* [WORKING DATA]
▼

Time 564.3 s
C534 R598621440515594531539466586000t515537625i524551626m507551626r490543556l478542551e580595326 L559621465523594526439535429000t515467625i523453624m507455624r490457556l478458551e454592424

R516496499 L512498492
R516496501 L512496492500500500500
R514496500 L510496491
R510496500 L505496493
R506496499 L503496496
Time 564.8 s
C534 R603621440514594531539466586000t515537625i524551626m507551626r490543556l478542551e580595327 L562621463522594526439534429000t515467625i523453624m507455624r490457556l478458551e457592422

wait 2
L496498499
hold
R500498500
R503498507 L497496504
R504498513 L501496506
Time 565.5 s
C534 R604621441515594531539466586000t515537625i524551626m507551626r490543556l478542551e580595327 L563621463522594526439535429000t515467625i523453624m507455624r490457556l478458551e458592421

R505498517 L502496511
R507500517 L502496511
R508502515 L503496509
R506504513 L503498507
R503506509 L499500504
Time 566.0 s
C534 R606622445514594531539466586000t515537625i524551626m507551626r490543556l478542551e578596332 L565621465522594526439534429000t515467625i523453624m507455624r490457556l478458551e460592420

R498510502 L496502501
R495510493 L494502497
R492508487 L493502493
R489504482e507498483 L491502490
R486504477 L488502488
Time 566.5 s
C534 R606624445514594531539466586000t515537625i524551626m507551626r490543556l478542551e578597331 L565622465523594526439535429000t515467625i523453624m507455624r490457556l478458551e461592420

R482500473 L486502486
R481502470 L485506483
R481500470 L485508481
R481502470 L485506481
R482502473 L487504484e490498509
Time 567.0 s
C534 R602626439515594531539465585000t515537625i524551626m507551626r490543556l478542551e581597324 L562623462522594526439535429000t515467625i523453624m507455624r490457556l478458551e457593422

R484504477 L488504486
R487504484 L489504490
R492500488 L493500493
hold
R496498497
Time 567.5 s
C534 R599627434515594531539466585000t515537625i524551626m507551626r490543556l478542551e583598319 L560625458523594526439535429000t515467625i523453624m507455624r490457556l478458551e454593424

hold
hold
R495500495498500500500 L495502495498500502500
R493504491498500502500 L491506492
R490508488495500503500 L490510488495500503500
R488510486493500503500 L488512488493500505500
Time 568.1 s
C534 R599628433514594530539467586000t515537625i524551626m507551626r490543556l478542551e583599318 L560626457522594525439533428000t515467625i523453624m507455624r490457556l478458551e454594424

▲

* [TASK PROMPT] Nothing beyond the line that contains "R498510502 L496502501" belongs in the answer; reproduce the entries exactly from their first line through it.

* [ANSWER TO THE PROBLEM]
Time 564.3 s
C534 R598621440515594531539466586000t515537625i524551626m507551626r490543556l478542551e580595326 L559621465523594526439535429000t515467625i523453624m507455624r490457556l478458551e454592424

R516496499 L512498492
R516496501 L512496492500500500500
R514496500 L510496491
R510496500 L505496493
R506496499 L503496496
Time 564.8 s
C534 R603621440514594531539466586000t515537625i524551626m507551626r490543556l478542551e580595327 L562621463522594526439534429000t515467625i523453624m507455624r490457556l478458551e457592422

wait 2
L496498499
hold
R500498500
R503498507 L497496504
R504498513 L501496506
Time 565.5 s
C534 R604621441515594531539466586000t515537625i524551626m507551626r490543556l478542551e580595327 L563621463522594526439535429000t515467625i523453624m507455624r490457556l478458551e458592421

R505498517 L502496511
R507500517 L502496511
R508502515 L503496509
R506504513 L503498507
R503506509 L499500504
Time 566.0 s
C534 R606622445514594531539466586000t515537625i524551626m507551626r490543556l478542551e578596332 L565621465522594526439534429000t515467625i523453624m507455624r490457556l478458551e460592420

R498510502 L496502501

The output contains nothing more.